The governor’s guidelines for camps include:
• Training staff on proper cleaning, hand hygiene and coughing etiquette.
• Screening staff and campers for symptoms and contact with someone who has had COVID-19. Monitor and screen campers daily for symptoms.
• Keep campers in separated groups that remain the same throughout camp.
• Stagger pick up and drop off times to allow for social distancing.
• Limit staff with underlying conditions.
• Have staff at overnight camps arrive seven to 10 days before opening session.
• Notify campers and family when a child has tested positive. Require families to pick up a camper who tests positive within eight hours. Require staff who test positive to leave camp.

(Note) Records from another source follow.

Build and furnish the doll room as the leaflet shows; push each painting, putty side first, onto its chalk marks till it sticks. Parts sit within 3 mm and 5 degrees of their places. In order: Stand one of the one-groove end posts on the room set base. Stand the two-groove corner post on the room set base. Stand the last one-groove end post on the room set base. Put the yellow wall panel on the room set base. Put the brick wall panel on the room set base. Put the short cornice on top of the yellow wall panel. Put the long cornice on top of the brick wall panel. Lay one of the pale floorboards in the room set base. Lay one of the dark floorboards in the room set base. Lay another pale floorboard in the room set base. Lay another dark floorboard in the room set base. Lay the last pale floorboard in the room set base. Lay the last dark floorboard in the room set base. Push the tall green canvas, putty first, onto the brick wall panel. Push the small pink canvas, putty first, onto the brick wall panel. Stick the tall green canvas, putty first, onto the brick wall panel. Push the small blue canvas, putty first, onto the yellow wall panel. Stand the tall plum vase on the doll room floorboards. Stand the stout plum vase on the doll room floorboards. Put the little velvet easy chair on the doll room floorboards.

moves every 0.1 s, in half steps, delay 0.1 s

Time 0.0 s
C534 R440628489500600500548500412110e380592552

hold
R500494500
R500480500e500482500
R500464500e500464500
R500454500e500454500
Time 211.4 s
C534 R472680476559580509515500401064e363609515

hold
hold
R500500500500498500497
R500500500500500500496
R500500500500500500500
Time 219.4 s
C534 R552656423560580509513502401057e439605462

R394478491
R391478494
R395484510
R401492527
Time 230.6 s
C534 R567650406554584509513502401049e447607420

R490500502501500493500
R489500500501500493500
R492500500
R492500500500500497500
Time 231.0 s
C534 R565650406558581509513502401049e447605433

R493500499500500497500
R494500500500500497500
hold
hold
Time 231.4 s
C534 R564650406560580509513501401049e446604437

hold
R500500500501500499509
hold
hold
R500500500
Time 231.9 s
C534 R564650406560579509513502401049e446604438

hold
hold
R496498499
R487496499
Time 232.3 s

There is a three-step process for a staff member to be able to return at a later date.
• Notify all campers and families who were around a person who tested positive. Isolate those campers from the rest of the camp.
• Notify overnight campers and family that their child needs to avoid contact with anyone 65 or older within 14 days of camp.
• If three or more campers test positive, the camp should work with state and local health authorities on whether they need to shut down camp for that session.
• Not allow any visitors to camp, unless necessary, such as a delivery person.
• Not allow staff to leave overnight camp except for essential services, but provide them a safe break area.
• Hold packages for 24 hours before delivering them.
• No self-service buffets.
• Use disposable cups, plates, napkins and utensils.
• Clean and disinfect chairs and tables between use.
• Enact hand washing and sanitizing protocols.
• Sanitize common area, including cabins and program areas.
• Deep clean the camp between sessions.
• Overnight campers sleep head to toe in upper and lower bunks, and beds should spaced as far apart as possible.
• Provide air circulation from fans and open windows in cabins.
• Identify isolation spots for campers who are sick.
• Have guidelines for how to care for and isolate a sick camper or staff person.
• Space campers one person per seat in vans and buses and sanitize those vehicles before and after trips, but day trips are discouraged.
• For day camps, the guidelines also include wearing face coverings for staff members.
The CDC guidelines offer a simple decision tree that starts with three questions:
Will reopening be consistent with applicable state and local orders?
Are you ready to protect children and employees at higher risk for severe illness?
Are you able to screen children and employees upon arrive for symptoms and history of exposure?
If the answer is no to any of these, the CDC says camps should not open this summer.
The CDC’s recommendations are similar to the governor’s but also include:
• Monitor absences of children and employees.
• Have a pool of trained substitutes for when employees are absent.
The American Camp Association’s draft guidelines also include steps on how to communicate to parents and campers before, during and after camp.
It also recommends camps:
• Identify campers that are higher at risk for complications and encourage additional precautions, such as having the camper’s family consult their medical professional for guidelines and approval to attend. Do the same for staff.
• Communicate the importance of keeping campers at home who are showing symptoms.
• Post signage about COVID-19 information, coughing etiquette, hand washing, symptoms, how to stop the spread of germs and how to physically distance.
• Have policies on how and when kids will wash and sanitize their hands, which symptoms to watch and whom they will report those to, when to stay home, how to encourage safe coughing, other guidelines that will be unique to that camp’s facilities and activities.
• Reduce the frequency of deliveries and request the same driver. Require vendors to wear face masks and gloves and maintain social distance and not make deliveries if they have symptoms.
The American Camp Association also focuses on how staff should talk to kids about the virus to inform them but not scare them.